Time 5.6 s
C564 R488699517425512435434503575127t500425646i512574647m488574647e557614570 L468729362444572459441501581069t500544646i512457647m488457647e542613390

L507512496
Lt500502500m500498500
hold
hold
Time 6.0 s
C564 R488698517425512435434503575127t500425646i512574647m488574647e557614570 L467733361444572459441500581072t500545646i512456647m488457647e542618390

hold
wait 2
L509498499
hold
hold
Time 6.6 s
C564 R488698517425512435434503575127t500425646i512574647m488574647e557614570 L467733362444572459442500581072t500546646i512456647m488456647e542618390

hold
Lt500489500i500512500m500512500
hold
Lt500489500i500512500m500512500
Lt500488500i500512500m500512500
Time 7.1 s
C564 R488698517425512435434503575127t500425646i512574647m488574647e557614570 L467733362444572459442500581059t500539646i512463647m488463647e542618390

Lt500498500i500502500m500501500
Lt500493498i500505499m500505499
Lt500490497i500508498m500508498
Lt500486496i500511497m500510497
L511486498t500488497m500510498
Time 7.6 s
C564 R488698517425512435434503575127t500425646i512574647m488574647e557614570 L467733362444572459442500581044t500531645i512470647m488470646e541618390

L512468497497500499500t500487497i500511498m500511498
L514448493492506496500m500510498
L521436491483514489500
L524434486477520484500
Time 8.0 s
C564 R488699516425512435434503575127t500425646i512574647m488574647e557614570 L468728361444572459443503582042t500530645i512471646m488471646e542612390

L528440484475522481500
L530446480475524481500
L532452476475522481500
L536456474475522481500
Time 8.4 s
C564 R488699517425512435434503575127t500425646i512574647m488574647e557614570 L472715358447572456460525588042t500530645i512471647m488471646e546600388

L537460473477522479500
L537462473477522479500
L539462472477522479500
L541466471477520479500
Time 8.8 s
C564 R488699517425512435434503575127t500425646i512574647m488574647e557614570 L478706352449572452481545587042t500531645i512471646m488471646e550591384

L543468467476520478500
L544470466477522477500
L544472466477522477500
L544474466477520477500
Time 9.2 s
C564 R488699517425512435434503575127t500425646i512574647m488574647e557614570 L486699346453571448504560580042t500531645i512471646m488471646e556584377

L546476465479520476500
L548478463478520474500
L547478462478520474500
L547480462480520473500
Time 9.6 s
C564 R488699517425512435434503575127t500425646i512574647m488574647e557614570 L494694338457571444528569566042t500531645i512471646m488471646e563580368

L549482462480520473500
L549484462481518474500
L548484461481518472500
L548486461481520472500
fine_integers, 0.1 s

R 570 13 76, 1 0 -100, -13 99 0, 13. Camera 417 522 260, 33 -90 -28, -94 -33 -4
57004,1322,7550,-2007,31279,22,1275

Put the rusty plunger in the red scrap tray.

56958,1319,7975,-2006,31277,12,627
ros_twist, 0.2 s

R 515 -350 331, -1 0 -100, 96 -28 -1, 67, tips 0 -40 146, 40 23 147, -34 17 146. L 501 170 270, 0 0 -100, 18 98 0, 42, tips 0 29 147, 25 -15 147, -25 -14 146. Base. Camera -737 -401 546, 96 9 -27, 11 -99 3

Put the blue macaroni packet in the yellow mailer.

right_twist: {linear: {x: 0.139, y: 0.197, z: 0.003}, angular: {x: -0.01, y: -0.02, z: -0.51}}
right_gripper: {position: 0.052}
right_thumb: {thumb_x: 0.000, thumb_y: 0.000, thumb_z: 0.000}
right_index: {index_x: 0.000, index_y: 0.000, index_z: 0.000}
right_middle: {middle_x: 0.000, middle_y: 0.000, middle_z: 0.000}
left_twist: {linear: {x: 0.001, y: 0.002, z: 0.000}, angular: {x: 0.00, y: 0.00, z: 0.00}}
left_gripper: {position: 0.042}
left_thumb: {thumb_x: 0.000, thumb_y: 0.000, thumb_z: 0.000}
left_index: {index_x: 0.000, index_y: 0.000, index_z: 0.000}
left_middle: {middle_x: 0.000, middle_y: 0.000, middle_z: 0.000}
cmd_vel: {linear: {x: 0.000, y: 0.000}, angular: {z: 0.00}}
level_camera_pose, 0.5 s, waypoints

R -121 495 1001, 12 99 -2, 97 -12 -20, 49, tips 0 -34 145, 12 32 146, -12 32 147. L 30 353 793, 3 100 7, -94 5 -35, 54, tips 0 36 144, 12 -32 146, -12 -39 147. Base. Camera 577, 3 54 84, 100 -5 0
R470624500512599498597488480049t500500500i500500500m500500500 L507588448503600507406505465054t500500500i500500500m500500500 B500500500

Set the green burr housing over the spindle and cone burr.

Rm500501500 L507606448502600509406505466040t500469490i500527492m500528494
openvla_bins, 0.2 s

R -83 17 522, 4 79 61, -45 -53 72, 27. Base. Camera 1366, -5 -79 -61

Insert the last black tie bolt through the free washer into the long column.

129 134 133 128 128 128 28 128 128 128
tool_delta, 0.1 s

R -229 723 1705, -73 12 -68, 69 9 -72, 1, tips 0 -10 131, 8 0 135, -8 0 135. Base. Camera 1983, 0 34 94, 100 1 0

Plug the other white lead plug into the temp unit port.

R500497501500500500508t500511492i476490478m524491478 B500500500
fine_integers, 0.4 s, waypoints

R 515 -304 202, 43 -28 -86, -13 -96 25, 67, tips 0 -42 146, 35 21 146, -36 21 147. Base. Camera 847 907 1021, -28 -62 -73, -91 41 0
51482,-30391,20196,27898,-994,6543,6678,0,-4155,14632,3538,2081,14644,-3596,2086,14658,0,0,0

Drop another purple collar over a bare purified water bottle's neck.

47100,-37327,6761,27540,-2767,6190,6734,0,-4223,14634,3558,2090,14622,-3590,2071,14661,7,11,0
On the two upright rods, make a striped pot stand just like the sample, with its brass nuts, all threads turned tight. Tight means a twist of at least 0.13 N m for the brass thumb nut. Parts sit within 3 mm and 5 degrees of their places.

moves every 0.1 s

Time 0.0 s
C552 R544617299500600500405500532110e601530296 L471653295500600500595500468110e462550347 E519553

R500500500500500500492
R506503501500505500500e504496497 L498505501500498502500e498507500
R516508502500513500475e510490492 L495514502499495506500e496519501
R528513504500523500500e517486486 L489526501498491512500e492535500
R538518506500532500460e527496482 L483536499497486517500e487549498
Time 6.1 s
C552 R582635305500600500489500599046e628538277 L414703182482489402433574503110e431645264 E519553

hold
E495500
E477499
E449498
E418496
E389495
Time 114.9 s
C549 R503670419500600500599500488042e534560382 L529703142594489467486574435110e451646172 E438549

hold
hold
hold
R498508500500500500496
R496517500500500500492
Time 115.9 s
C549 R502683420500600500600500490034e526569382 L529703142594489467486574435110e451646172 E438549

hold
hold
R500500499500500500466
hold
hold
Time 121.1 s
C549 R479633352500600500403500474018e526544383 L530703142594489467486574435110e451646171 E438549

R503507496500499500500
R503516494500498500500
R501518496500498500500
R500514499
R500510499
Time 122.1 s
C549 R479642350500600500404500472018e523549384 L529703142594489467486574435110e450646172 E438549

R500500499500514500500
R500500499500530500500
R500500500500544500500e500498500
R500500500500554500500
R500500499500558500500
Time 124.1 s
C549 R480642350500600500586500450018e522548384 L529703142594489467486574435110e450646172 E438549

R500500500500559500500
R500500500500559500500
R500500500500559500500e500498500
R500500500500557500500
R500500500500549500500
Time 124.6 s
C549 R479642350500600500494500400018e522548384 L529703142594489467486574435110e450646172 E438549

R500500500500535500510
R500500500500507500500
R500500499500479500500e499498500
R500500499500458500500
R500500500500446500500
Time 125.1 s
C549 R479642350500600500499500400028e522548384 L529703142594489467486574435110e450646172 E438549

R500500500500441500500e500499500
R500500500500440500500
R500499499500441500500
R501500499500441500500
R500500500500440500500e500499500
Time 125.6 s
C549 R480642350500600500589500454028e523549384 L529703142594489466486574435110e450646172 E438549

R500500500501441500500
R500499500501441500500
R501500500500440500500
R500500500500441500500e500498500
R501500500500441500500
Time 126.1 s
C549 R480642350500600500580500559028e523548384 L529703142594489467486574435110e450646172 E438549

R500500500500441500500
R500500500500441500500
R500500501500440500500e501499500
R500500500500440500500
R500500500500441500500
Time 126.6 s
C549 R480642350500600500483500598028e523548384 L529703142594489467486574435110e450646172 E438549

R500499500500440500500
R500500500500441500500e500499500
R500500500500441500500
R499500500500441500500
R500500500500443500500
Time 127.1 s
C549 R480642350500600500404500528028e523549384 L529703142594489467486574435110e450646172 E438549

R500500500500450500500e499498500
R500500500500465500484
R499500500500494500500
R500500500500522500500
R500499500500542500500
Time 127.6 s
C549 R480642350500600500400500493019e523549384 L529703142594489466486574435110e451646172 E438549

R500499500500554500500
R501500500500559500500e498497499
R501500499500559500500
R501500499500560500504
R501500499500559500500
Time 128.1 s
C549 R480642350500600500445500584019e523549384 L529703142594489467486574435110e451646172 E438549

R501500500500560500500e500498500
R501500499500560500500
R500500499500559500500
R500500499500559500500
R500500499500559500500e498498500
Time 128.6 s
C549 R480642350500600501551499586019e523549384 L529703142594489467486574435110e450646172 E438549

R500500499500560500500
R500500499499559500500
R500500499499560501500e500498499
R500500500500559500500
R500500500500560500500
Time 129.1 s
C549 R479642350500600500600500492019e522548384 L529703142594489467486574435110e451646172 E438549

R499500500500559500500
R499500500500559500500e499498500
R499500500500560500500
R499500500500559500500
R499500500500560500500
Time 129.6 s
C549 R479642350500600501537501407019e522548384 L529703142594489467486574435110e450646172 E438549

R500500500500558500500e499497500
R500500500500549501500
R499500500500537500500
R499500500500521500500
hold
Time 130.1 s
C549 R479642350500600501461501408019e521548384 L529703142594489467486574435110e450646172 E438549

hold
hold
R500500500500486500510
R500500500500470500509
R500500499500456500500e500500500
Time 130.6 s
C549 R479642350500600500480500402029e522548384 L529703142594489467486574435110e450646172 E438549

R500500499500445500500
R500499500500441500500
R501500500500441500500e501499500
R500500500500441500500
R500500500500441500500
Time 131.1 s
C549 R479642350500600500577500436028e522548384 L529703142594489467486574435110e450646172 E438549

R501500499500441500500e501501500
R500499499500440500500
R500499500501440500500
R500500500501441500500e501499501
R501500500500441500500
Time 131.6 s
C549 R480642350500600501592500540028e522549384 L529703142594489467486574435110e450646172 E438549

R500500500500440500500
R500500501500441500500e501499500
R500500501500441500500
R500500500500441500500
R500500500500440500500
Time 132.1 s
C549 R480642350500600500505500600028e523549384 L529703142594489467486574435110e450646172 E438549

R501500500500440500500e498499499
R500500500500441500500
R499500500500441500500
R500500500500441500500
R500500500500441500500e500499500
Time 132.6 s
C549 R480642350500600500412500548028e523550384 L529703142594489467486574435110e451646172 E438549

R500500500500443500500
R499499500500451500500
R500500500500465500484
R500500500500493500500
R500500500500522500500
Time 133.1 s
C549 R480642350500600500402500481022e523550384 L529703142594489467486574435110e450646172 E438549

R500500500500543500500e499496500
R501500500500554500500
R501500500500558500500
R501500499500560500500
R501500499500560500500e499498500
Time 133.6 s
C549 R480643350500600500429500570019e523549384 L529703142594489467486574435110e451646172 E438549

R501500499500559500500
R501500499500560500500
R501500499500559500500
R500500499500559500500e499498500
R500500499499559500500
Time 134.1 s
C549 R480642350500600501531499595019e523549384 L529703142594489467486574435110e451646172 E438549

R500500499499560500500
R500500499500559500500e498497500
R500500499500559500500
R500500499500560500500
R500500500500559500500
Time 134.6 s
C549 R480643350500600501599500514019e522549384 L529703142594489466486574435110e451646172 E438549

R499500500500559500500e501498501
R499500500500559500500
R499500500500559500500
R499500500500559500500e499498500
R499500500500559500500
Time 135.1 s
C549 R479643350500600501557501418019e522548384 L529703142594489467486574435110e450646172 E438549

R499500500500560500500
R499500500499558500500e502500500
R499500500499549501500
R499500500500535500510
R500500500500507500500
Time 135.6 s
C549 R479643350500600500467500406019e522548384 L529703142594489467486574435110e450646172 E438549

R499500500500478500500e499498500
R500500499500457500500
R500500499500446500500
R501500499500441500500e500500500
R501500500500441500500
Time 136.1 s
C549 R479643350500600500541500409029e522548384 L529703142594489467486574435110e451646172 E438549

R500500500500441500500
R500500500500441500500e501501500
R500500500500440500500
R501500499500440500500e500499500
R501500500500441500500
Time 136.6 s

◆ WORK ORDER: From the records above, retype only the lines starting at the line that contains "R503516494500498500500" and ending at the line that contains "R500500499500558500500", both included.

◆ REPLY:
R503516494500498500500
R501518496500498500500
R500514499
R500510499
Time 122.1 s
C549 R479642350500600500404500472018e523549384 L529703142594489467486574435110e450646172 E438549

R500500499500514500500
R500500499500530500500
R500500500500544500500e500498500
R500500500500554500500
R500500499500558500500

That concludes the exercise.